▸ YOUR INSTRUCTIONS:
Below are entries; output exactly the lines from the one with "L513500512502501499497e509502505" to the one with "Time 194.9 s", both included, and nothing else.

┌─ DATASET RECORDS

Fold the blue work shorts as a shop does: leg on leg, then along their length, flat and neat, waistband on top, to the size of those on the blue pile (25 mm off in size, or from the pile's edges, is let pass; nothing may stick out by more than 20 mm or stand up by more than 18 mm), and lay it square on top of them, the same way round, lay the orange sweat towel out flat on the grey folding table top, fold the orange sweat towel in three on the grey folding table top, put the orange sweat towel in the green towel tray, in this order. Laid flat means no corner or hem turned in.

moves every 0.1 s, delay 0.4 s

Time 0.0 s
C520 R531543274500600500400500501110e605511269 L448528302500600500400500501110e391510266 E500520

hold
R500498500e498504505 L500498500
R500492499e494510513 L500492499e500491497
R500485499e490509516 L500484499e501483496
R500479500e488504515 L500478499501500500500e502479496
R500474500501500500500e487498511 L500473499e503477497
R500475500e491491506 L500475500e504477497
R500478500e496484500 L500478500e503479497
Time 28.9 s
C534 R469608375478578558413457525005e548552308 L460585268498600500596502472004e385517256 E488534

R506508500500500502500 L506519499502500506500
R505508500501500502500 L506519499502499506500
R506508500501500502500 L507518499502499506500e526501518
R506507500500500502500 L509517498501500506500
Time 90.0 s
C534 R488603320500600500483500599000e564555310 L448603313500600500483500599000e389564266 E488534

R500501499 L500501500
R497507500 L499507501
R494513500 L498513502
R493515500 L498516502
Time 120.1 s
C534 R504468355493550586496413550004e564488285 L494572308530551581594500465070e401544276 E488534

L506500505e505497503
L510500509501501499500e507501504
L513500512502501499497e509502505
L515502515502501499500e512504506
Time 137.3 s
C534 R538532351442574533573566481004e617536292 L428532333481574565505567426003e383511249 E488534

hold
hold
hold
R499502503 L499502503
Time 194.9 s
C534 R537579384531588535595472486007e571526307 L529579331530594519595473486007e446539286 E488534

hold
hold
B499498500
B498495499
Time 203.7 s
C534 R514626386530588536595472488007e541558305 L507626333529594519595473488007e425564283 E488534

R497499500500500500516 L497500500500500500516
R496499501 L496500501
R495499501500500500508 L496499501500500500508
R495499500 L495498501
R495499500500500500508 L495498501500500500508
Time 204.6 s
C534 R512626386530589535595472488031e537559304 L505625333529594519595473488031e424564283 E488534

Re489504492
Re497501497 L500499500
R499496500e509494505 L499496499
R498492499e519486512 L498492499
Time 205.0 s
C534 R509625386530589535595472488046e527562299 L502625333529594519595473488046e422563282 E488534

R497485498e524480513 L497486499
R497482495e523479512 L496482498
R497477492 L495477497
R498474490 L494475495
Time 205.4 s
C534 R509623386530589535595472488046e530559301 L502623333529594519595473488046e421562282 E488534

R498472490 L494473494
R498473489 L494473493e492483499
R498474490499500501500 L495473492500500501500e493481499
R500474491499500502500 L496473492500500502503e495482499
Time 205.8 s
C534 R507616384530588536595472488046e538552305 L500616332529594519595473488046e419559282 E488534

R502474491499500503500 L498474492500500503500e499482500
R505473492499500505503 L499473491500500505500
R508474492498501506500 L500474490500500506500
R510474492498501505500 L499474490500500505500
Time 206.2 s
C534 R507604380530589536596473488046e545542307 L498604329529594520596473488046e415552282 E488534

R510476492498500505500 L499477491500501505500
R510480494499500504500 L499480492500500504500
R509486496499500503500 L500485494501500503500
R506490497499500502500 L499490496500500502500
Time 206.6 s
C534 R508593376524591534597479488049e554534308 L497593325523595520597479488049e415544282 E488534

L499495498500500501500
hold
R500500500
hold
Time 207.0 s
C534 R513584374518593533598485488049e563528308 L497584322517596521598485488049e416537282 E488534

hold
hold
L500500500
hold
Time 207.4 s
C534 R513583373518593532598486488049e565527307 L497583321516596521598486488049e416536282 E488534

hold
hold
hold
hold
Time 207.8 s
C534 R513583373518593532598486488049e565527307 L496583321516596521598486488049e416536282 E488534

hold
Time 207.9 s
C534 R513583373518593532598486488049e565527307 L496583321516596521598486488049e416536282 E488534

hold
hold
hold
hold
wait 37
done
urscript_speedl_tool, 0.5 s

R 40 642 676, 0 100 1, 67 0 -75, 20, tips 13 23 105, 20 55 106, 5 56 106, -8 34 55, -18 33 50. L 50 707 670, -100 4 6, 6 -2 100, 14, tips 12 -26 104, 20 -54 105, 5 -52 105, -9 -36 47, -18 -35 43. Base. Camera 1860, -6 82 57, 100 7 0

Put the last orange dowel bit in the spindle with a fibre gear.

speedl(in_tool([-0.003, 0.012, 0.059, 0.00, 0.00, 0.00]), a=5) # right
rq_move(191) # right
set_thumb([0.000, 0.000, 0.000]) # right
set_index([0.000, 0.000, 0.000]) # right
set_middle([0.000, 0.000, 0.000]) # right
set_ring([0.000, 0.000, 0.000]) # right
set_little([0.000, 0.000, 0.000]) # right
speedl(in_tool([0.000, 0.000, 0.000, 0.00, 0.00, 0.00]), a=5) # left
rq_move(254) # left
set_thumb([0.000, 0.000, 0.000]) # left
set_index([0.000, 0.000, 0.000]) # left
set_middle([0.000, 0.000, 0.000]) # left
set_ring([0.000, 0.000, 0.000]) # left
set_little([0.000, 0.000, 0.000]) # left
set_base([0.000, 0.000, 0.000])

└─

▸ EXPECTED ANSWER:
L513500512502501499497e509502505
L515502515502501499500e512504506
Time 137.3 s
C534 R538532351442574533573566481004e617536292 L428532333481574565505567426003e383511249 E488534

hold
hold
hold
R499502503 L499502503
Time 194.9 s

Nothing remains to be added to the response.